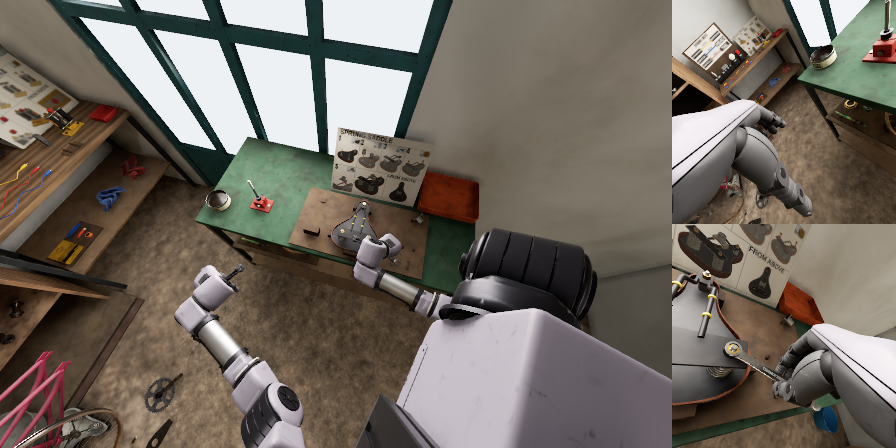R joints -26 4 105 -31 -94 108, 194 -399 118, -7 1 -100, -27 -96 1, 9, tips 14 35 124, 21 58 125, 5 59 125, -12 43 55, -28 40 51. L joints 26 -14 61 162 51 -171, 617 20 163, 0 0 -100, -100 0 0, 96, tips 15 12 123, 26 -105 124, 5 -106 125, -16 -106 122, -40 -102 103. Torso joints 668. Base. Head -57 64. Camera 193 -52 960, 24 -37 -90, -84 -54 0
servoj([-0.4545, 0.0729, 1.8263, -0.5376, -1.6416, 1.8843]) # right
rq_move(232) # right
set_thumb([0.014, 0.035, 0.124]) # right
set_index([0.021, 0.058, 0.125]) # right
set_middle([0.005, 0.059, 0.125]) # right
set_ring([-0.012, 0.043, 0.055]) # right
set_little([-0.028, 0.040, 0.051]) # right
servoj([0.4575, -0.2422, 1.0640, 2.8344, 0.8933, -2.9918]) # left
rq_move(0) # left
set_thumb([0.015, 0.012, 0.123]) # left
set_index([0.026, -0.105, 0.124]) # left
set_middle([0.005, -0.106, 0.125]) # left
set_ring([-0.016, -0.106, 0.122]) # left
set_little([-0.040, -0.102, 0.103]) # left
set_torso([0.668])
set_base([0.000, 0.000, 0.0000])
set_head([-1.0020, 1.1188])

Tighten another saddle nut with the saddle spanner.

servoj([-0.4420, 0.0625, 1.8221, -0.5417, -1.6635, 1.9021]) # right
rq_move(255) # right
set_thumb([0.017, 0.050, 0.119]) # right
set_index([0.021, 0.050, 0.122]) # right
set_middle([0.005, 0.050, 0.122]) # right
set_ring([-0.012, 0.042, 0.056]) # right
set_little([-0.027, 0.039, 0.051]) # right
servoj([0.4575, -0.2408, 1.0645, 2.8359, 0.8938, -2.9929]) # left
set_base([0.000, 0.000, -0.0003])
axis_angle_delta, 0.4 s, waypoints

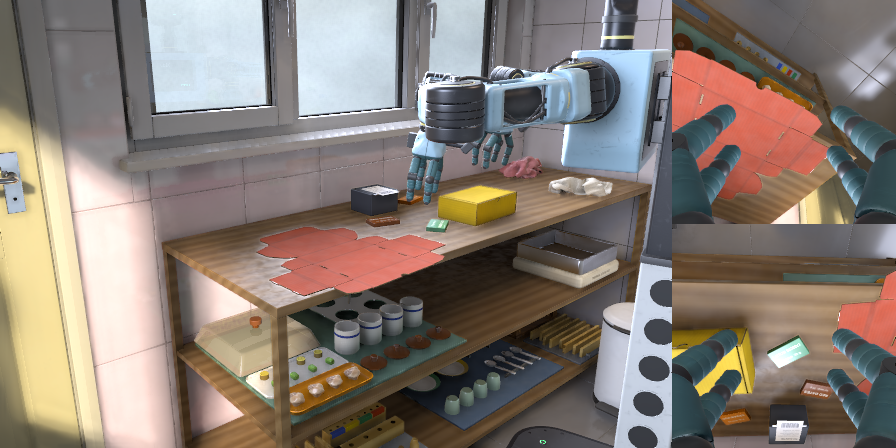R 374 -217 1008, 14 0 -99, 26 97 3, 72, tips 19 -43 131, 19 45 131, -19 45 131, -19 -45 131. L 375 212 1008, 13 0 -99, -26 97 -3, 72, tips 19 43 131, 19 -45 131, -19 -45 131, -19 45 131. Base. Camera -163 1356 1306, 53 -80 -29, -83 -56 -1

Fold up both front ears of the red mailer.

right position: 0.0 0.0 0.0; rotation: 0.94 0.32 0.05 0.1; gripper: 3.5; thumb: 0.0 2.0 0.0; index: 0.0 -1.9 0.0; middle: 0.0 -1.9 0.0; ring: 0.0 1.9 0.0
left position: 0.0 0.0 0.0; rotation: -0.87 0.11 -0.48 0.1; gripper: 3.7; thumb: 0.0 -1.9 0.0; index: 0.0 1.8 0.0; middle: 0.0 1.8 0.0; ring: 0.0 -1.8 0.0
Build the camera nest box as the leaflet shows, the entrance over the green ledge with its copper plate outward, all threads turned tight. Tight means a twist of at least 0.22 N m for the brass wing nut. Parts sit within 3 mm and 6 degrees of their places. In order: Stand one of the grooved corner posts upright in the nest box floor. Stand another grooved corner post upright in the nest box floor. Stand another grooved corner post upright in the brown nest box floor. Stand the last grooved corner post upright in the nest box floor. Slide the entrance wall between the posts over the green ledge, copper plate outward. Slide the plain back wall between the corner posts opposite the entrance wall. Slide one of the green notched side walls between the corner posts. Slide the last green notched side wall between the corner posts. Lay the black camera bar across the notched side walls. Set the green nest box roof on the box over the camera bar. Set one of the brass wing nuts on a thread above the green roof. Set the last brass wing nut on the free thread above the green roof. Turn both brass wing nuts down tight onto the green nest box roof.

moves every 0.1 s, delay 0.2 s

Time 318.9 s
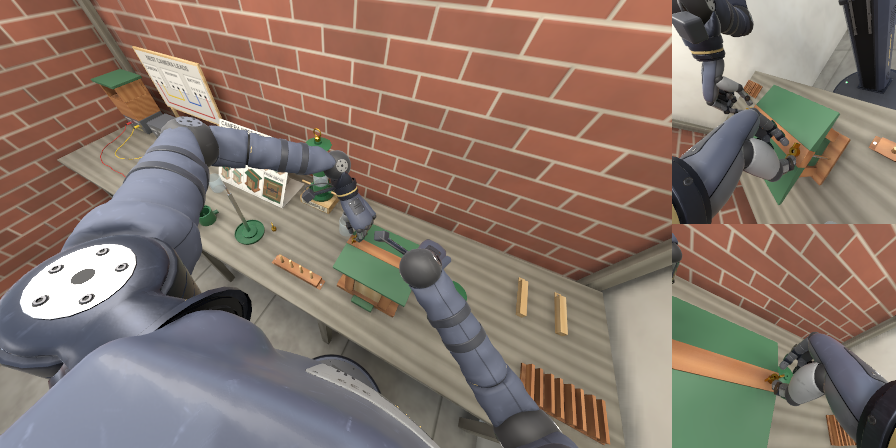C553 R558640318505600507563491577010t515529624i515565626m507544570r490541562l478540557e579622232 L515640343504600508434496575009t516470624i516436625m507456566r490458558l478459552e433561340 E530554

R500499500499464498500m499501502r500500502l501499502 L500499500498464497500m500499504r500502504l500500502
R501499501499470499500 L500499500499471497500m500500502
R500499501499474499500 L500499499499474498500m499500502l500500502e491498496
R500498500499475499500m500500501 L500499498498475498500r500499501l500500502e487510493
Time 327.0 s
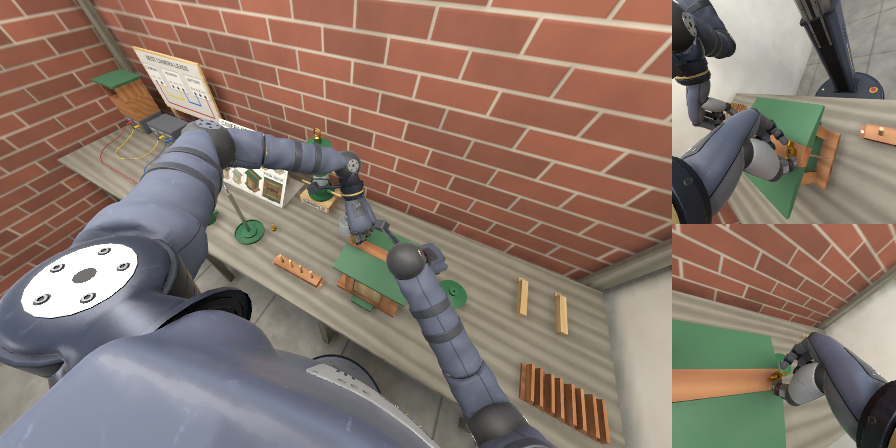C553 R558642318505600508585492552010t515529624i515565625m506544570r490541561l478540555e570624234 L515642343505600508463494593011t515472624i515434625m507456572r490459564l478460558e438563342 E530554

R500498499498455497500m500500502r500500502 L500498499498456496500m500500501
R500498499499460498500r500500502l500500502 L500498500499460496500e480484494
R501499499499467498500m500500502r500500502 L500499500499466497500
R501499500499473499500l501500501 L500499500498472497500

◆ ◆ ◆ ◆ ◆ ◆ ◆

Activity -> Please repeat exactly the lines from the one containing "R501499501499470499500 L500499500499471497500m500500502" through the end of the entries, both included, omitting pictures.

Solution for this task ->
R501499501499470499500 L500499500499471497500m500500502
R500499501499474499500 L500499499499474498500m499500502l500500502e491498496
R500498500499475499500m500500501 L500499498498475498500r500499501l500500502e487510493
Time 327.0 s
C553 R558642318505600508585492552010t515529624i515565625m506544570r490541561l478540555e570624234 L515642343505600508463494593011t515472624i515434625m507456572r490459564l478460558e438563342 E530554

R500498499498455497500m500500502r500500502 L500498499498456496500m500500501
R500498499499460498500r500500502l500500502 L500498500499460496500e480484494
R501499499499467498500m500500502r500500502 L500499500499466497500
R501499500499473499500l501500501 L500499500498472497500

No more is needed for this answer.